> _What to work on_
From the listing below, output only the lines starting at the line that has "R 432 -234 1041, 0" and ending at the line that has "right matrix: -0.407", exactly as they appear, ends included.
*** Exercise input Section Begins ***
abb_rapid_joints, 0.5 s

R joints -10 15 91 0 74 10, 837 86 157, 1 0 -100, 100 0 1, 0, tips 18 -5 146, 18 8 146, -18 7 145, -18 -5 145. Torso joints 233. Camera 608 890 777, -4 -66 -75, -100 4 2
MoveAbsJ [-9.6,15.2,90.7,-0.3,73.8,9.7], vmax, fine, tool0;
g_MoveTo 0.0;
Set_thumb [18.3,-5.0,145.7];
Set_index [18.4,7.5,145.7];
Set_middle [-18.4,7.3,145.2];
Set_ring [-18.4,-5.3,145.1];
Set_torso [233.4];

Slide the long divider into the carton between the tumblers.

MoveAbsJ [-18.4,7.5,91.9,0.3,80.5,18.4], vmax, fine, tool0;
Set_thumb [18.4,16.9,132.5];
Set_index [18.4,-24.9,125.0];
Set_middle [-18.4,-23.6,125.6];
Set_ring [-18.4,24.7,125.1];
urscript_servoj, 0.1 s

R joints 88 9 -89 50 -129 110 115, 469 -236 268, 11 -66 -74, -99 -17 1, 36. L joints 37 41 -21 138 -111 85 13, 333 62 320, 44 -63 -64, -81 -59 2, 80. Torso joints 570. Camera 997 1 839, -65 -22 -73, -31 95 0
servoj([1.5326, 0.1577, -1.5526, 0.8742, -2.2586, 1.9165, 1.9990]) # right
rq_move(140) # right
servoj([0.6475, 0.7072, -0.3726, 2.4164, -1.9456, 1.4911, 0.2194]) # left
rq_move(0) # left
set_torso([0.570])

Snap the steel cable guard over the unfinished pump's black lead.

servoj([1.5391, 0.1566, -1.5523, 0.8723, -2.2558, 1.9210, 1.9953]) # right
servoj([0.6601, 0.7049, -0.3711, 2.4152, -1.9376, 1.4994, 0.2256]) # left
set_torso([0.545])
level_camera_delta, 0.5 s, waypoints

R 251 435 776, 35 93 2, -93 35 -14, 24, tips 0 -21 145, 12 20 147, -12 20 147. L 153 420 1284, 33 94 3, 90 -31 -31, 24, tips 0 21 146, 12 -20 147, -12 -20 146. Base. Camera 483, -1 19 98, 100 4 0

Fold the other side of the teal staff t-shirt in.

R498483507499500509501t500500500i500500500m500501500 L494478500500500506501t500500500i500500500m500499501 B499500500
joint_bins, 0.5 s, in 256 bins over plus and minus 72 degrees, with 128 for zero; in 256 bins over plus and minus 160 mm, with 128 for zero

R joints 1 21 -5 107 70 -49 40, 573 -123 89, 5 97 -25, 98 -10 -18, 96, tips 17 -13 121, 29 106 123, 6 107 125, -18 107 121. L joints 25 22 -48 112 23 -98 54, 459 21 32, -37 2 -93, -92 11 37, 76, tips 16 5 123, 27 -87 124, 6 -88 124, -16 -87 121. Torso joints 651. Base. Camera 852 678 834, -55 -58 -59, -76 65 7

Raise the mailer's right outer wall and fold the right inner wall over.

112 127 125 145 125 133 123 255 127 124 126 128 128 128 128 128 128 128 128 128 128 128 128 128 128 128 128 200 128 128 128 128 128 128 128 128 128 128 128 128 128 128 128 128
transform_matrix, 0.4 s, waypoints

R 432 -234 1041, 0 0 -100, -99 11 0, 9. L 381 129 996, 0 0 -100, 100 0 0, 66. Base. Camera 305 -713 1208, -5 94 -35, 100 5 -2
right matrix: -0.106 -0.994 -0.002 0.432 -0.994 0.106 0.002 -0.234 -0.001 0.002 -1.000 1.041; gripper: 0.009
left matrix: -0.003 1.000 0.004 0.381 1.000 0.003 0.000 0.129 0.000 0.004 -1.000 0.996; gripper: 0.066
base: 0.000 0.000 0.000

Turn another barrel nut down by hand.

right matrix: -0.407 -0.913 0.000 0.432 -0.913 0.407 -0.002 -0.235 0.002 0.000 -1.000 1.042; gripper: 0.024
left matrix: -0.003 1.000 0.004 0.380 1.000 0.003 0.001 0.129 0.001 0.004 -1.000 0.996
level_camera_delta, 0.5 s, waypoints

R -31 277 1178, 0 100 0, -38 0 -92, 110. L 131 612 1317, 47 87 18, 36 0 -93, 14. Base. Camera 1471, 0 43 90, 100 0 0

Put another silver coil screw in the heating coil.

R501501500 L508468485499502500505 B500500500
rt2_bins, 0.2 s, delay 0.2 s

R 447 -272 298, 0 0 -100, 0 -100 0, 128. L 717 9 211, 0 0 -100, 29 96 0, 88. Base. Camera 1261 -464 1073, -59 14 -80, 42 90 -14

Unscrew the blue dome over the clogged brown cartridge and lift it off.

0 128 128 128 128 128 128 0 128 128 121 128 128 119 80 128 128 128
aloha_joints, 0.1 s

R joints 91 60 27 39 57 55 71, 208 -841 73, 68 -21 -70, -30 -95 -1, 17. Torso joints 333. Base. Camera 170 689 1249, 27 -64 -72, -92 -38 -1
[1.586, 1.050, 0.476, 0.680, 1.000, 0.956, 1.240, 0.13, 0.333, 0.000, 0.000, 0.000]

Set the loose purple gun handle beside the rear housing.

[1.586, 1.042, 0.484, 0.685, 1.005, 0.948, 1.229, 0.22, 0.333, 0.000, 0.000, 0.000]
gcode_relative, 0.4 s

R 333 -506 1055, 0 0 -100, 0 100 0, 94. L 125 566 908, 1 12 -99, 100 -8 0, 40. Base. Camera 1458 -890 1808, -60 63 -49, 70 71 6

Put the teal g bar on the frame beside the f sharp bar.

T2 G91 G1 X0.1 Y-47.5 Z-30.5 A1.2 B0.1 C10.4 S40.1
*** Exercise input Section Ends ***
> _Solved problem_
R 432 -234 1041, 0 0 -100, -99 11 0, 9. L 381 129 996, 0 0 -100, 100 0 0, 66. Base. Camera 305 -713 1208, -5 94 -35, 100 5 -2
right matrix: -0.106 -0.994 -0.002 0.432 -0.994 0.106 0.002 -0.234 -0.001 0.002 -1.000 1.041; gripper: 0.009
left matrix: -0.003 1.000 0.004 0.381 1.000 0.003 0.000 0.129 0.000 0.004 -1.000 0.996; gripper: 0.066
base: 0.000 0.000 0.000

Turn another barrel nut down by hand.

right matrix: -0.407 -0.913 0.000 0.432 -0.913 0.407 -0.002 -0.235 0.002 0.000 -1.000 1.042; gripper: 0.024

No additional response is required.